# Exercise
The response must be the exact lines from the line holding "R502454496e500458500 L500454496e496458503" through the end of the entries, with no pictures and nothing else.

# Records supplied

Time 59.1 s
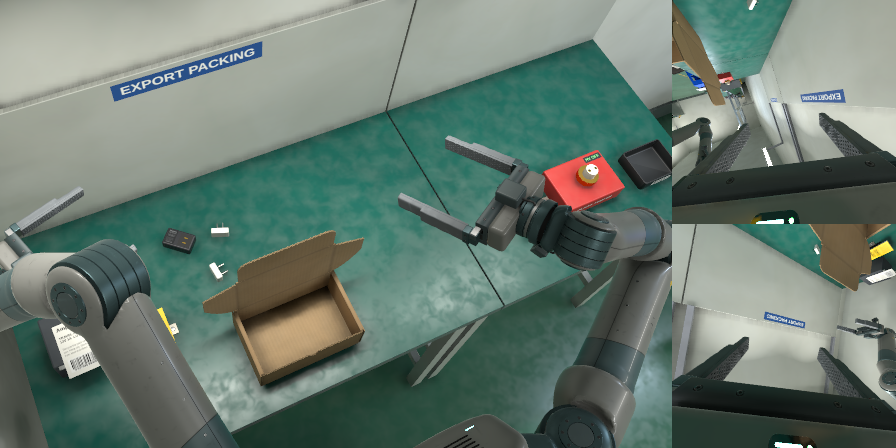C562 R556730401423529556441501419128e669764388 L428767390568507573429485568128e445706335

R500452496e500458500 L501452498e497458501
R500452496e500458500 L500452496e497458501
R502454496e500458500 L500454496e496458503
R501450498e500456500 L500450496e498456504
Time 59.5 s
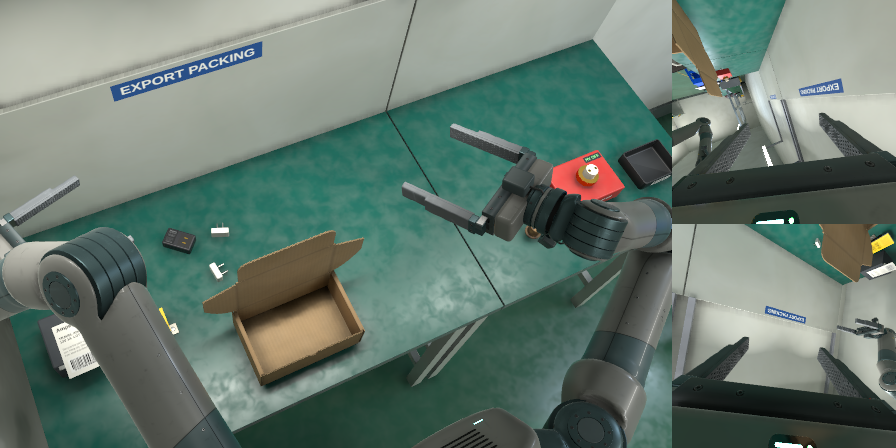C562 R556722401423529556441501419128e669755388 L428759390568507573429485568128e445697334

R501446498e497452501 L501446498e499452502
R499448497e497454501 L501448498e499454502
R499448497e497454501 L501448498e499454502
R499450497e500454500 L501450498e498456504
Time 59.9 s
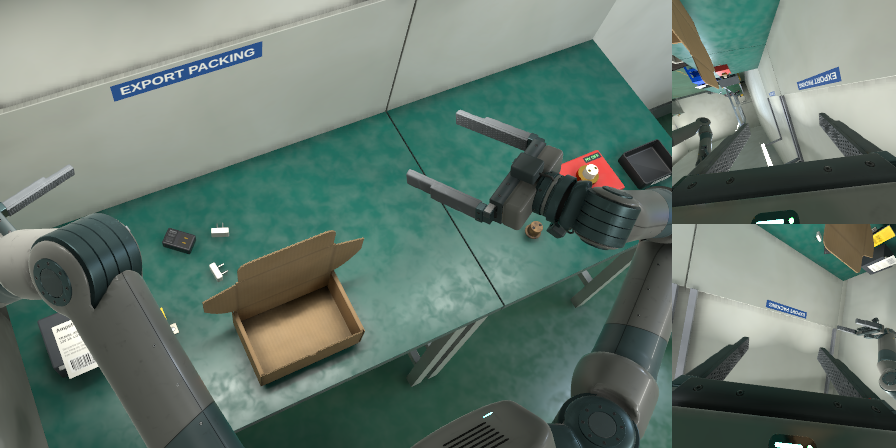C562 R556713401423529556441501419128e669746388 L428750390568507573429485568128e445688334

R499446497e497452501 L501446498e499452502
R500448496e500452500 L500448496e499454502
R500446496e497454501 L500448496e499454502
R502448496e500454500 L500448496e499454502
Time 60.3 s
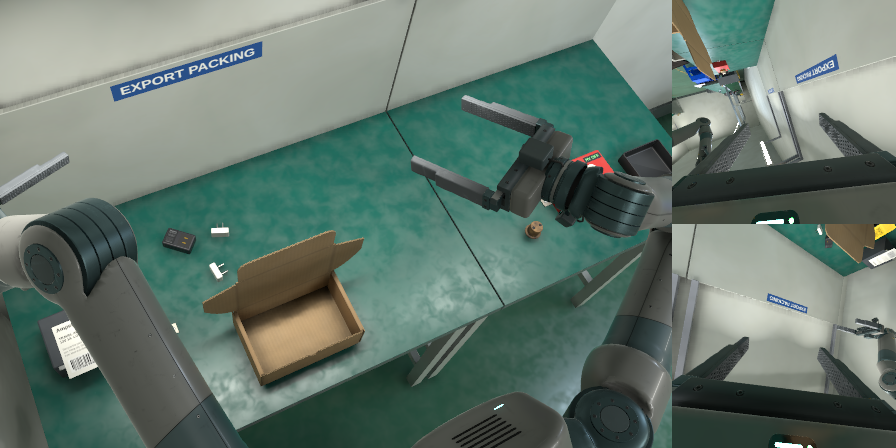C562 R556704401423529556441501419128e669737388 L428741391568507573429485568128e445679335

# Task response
R502454496e500458500 L500454496e496458503
R501450498e500456500 L500450496e498456504
Time 59.5 s
C562 R556722401423529556441501419128e669755388 L428759390568507573429485568128e445697334

R501446498e497452501 L501446498e499452502
R499448497e497454501 L501448498e499454502
R499448497e497454501 L501448498e499454502
R499450497e500454500 L501450498e498456504
Time 59.9 s
C562 R556713401423529556441501419128e669746388 L428750390568507573429485568128e445688334

R499446497e497452501 L501446498e499452502
R500448496e500452500 L500448496e499454502
R500446496e497454501 L500448496e499454502
R502448496e500454500 L500448496e499454502
Time 60.3 s
C562 R556704401423529556441501419128e669737388 L428741391568507573429485568128e445679335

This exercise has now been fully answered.